Mandel died Tuesday of cancer at his home in Lenox, Massachusetts, his son Alan Mandel told The Hollywood Reporter.

A drama specialist, the Chicago native also wrote the screenplays for Countdown (1967), an astronaut movie that starred James Caan and Robert Duvall; the cancer tale Promises in the Dark (1979), starring Marsha Mason; and the Mossad thriller The Little Drummer Girl (1984), starring Diane Keaton.

Mandel earned five Emmy nominations during his career, winning twice: in 1968 for his work on an installment of CBS Playhouse and in 2001 for penning the BBC-HBO telefilm Conspiracy.
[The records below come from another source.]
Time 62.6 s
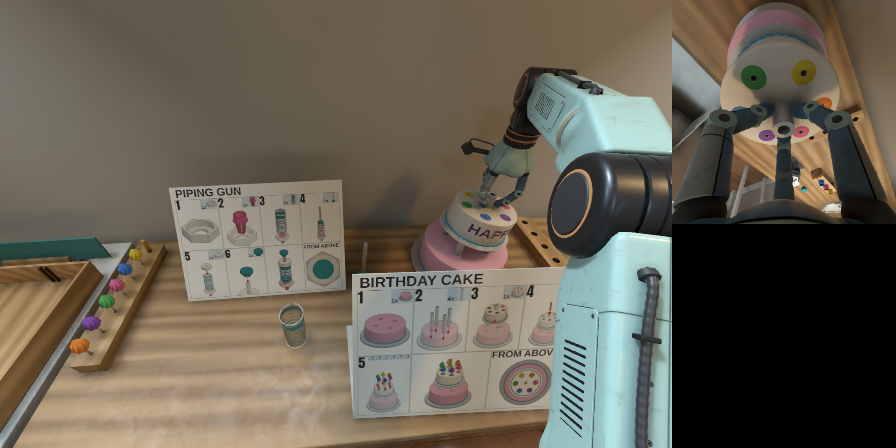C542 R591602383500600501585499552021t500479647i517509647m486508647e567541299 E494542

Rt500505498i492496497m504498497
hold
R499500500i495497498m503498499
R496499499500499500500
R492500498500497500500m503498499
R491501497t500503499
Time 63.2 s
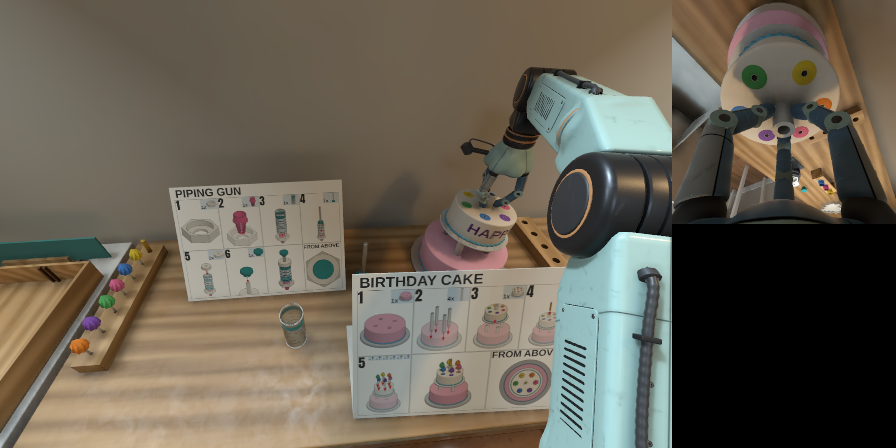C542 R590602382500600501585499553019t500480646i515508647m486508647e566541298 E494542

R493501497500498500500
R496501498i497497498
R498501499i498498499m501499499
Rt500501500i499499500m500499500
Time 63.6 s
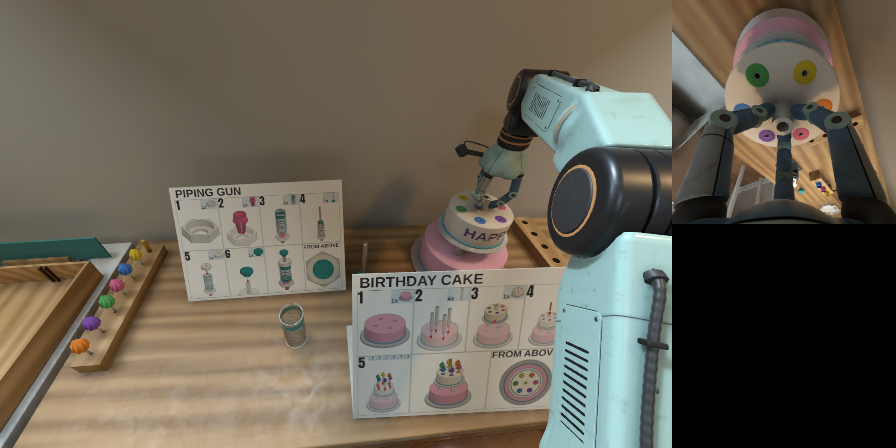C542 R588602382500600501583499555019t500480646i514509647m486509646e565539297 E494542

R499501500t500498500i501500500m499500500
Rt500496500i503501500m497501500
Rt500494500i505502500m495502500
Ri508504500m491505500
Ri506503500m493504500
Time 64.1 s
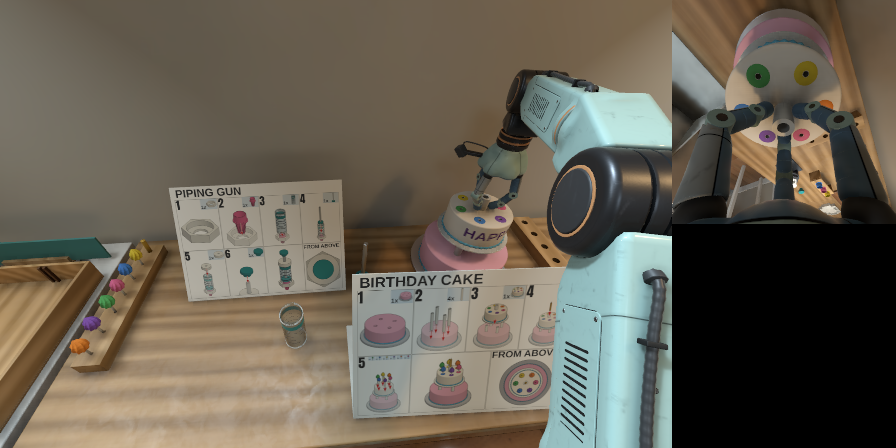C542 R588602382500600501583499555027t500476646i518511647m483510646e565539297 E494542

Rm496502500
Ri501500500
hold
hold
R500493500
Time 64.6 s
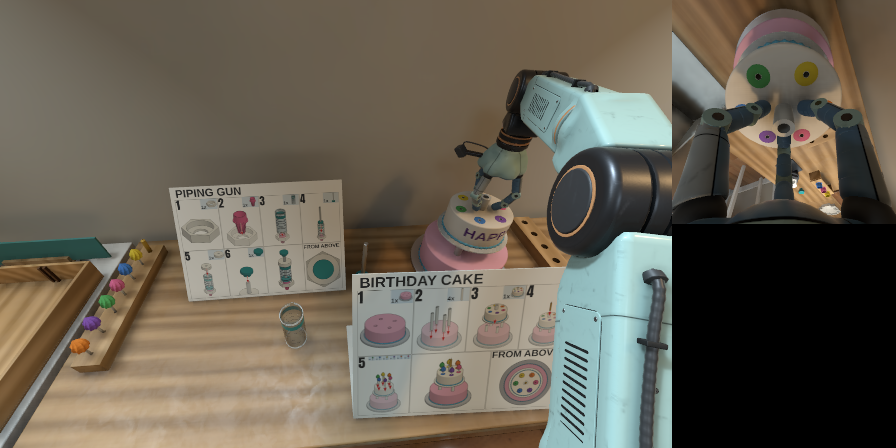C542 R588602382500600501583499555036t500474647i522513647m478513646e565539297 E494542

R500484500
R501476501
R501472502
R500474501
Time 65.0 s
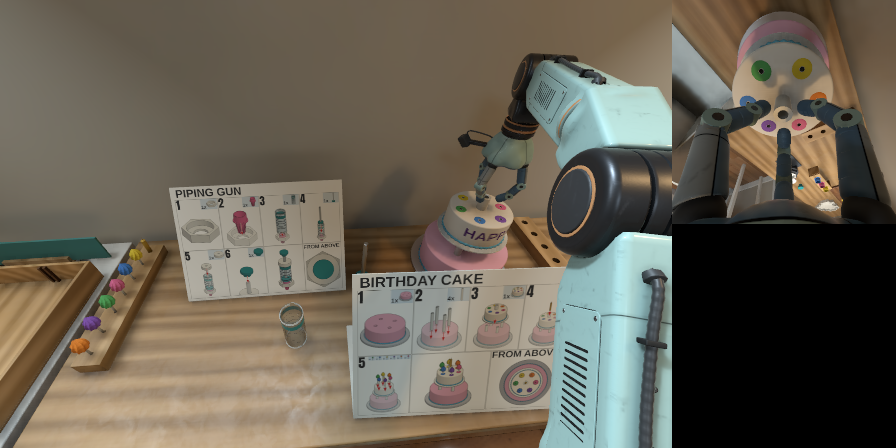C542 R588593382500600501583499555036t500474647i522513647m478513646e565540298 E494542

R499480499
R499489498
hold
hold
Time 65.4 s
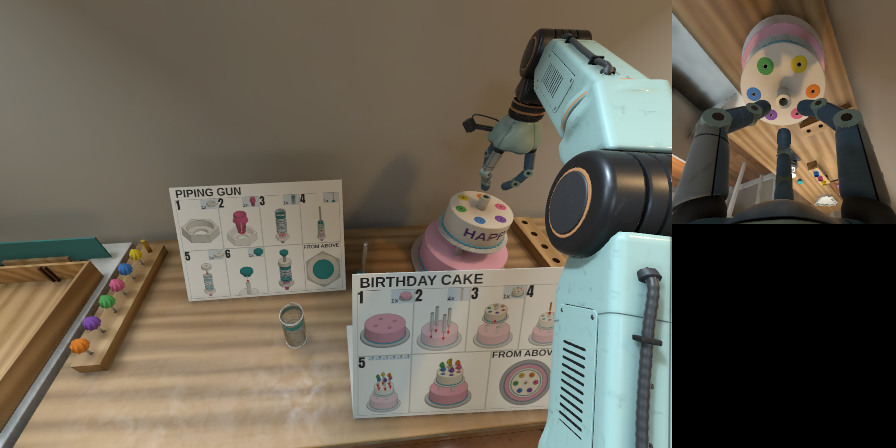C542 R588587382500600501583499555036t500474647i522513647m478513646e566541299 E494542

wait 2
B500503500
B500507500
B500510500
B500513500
For the latter, which starred Kenneth Branagh and Stanley Tucci and examined how the Nazis dealt with "final solution of the Jewish question" during World War II, he received Peabody and BAFTA awards as well.

Mandel adapted Allen Drury's acclaimed 1959 novel Advise and Consent for a play that opened on Broadway in November 1960. Revolving around the contentious approval of a Secretary of State nominee, it ran for 212 performances and starred Ed Begley, Henry Jones, Kevin McCarthy and Barnard Hughes.

Columbia Pictures' 1962 big-screen version, directed by Otto Preminger, was adapted by Wendell Mayes and featured turns by Henry Fonda, Charles Laughton, Don Murray and Walter Pidgeon.

Mandel also served as president of the WGA East in the 1970s, and he was given the guild's Paddy Chayefsky Laurel Award for lifetime contributions to television in 2004.

The son of a doctor, Mandel was born on May 5, 1928, in Chicago. He graduated from the University of Wisconsin at Madison in 1949 and saw duty in the Korean War, then landed a job writing for such CBS anthology programs as Studio One in HollywoodThe Seven Lively Arts and Playhouse 90

In 1959, his "Project Immortality" script for director Fielder Cook and Playhouse 90 got him his first Emmy nom.

Mandel also was head writer on the CBS soap opera Love of Life in 1971-72, and he received another Emmy nom in 1975 for writing an installment of the CBS miniseries The Lives of Benjamin Franklin.

His papers, scripts, articles and correspondence are housed at the Wisconsin Center for Film & Theater Research.

"I've been sort of like a loner in this business my whole life," Mandel said in a 2010 chat for the website The Oral History of Television: The Interviews. "I've always found that my own level of interest is what drew me to something. I don't search for things in a given category."

Survivors include his wife, Dorothy, whom he married in 1950; his sister, Charlotte; his sons, Joshua and Alan, and their respective wives, Laura and Ellen; and his granddaughters, Hannah, Eliza and Natalie.

Contributions in his name may be made to HospiceCare in the Berkshires.